And that was true in practice, but not true in theory. It was a matter of implementation ultimately.
There's nothing that says, there's no rule or law of information science that says you can't have a system, which is effectively a hundred percent available that still offers you transactional consistency or that transactions can't span continents, for example.
But it was just too hard at the time.
So we ended up with a lot of systems, which either basically took the RDBMS model with primary, secondary replication and improved on the API, like Mongo, or they were designed for developers or we had systems which were designed for operators like Cassandra, which said like, who cares if the interface is flexible or even makes sense as long as you can get global scale, like you have to use it because nothing else can offer that.
But those days are long behind us now.
And we wanted to solve these problems in a way which was general and didn't have these trade-offs that these were still ultimately point solutions at the time had.
So in the course of developing fun and we adopted things like the Calvin transaction architecture that lets us deliver strongly consistent transactions at global scale and the multi-tenancy, the multi-tenant scheduler in the database kernel that lets you safely have this utility computing experience through an API and a web native security model, which means you can expose the database to untrusted clients without middleware in between.
And basically everything required to interact with operational data in a modern stack in a modern way and flexibly iterate on it.
That makes sense. Yeah. Kind of everything coming together into one sort of mission -critical multi-P database, not even a database, right?
I'm also curious why the name Fauna would cause you to pick that name.
So if Fauna first, we could get the .com. Second, we were always building a multi-tenant system.
Fauna was an API from the beginning. And we felt like the idea of an ecosystem represented both how multiple applications, multiple users, even multiple customers would interact with Fauna databases and also represented sort of the role we wanted to play within the data ecosystem and the development ecosystem overall, where you have a diversity of workloads, applications interacting, potentially sharing data, potentially isolating data, and sort of that diversity of the ecosystem gives you a lot of flexibility and power compared to things that are effectively point solutions that can deliver.
I guess it's kind of the antithesis of the polyglot persistence mindset where you're like, we need a single tool for each individual job and we have to spend all our time wiring them together.
That's not like an organic kind of architecture or a way to evolve a business application in an efficient way.

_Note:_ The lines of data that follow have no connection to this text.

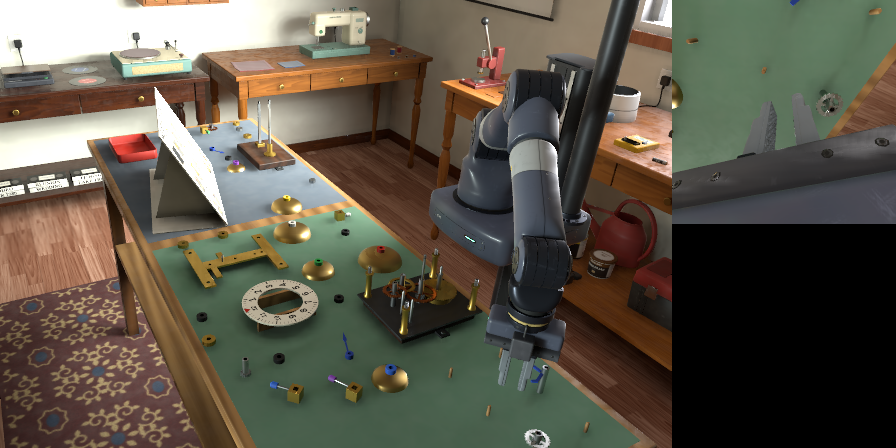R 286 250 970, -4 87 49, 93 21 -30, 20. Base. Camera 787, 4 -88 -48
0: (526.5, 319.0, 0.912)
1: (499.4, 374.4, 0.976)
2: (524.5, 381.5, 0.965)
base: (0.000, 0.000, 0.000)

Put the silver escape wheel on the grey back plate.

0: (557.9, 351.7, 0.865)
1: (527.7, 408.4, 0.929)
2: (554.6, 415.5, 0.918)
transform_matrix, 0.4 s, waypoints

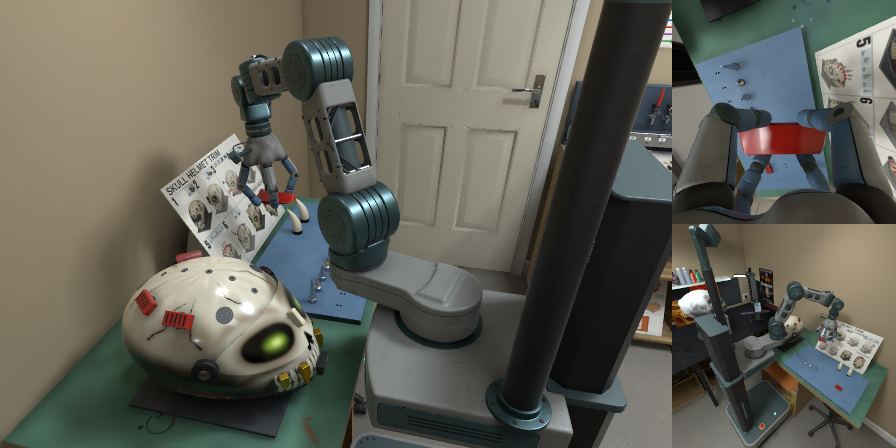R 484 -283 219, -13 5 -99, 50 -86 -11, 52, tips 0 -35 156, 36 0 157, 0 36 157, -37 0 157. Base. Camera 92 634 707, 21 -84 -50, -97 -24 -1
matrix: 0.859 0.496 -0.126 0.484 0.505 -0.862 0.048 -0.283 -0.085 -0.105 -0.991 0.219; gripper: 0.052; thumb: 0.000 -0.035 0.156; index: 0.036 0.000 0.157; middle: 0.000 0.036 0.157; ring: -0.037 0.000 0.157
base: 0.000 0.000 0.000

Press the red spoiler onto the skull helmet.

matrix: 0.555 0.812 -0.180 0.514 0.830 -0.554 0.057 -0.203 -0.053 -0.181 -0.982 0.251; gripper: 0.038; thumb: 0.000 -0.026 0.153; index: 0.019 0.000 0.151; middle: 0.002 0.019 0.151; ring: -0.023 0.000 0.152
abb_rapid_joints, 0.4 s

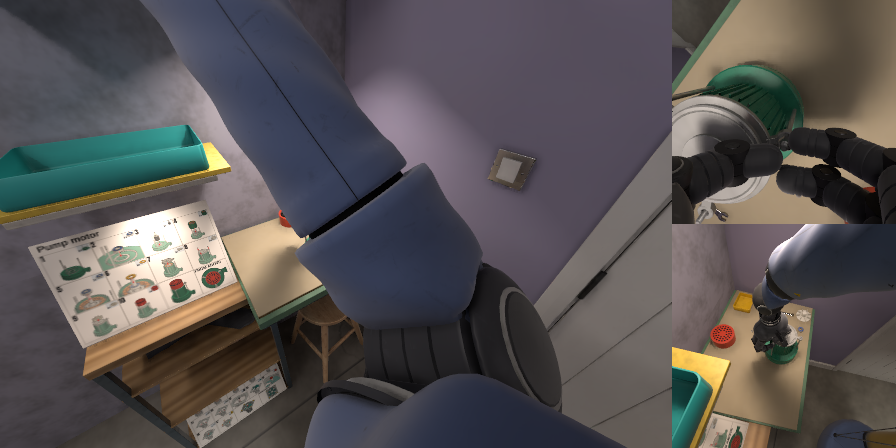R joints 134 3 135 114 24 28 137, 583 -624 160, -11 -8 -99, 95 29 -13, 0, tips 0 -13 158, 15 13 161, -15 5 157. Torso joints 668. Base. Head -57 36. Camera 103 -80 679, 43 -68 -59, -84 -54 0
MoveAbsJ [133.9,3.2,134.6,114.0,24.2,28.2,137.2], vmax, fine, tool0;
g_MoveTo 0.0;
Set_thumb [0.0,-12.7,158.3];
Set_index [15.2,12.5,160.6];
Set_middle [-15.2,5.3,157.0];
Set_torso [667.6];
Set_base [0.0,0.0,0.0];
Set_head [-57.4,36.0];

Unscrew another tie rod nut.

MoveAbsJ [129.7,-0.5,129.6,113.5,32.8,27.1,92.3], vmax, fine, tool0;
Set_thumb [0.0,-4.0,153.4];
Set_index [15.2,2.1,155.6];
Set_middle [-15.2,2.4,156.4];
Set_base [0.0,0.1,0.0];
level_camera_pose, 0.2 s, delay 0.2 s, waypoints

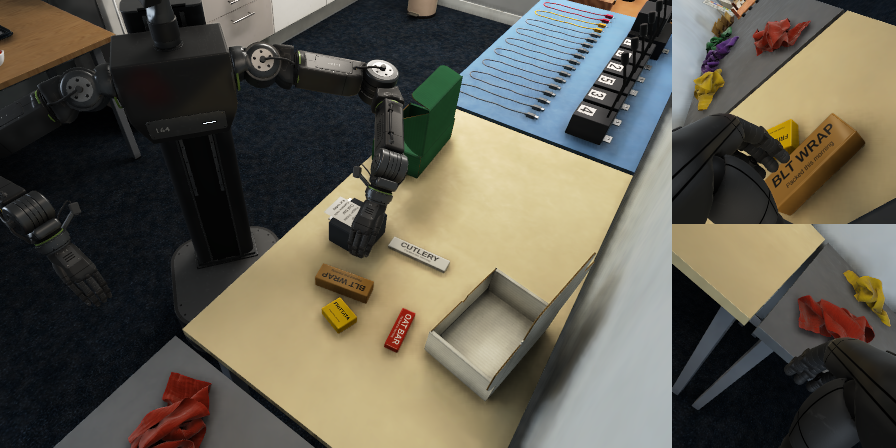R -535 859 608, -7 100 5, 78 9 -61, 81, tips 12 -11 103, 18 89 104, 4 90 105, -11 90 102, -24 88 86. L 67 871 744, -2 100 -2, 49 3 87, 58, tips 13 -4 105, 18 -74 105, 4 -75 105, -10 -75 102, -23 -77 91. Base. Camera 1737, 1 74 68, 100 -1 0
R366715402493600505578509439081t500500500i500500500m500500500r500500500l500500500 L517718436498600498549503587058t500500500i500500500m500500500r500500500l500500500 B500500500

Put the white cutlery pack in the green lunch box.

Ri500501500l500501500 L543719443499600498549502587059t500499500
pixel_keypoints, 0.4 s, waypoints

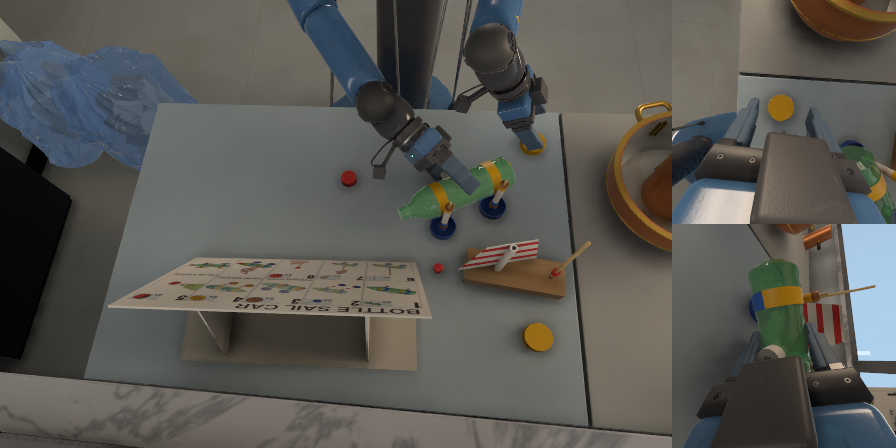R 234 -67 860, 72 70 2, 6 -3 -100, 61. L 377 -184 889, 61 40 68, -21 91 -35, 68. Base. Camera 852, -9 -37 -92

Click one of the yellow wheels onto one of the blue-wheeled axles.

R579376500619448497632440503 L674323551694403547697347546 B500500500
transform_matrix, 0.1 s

Like you have to plan up front and this is what you have and you spend all your time maintaining and integrating.
Got it. Yeah, I used to be at MongoDB and I prefer the name Fauna, I think.
It might maybe has better roots.
I'm not totally sure the backstory there, but wanted to get it. Yeah.
So I guess today the partnership we're announcing is between Fauna and workers and actually a way for workers to directly connect out to Fauna.
So we have examples for that and we have a long blog post we published along with a customer use case or two.
And so for people who aren't aware of what workers are, they're Cloudflare serverless offering, which lets you run code directly at our edge.
So you can run JavaScript code or TypeScript code or any language that can be transpiled to JavaScript and run that in all of Cloudflare's points of presence.
So Cloudflare has over 200 points of presence around the world.
When a request comes in from a client application, we actually just instantiate that code right in that end data center.
And what's great is workers are actually built on top of isolate technology.
So isolate technology is what powers V8, which is probably running in the browser you're using right now to watch this.
And what that means is we can offer incredibly distributed compute with almost zero millisecond start times, cold start times, and that immediately scales to millions of requests.
So having sort of a data API to communicate back with is a very natural fit, I think.
And when we were thinking about partners for building serverless applications, our mind sort of immediately went to Fauna as something that can handle that scale natively.
And so we haven't really directly mentioned this, but one thing that I think Fauna is doing a lot of is giving developers a new API for accessing legacy data that might have been trapped up in some relational system that just didn't scale and then gets replicated out into Fauna.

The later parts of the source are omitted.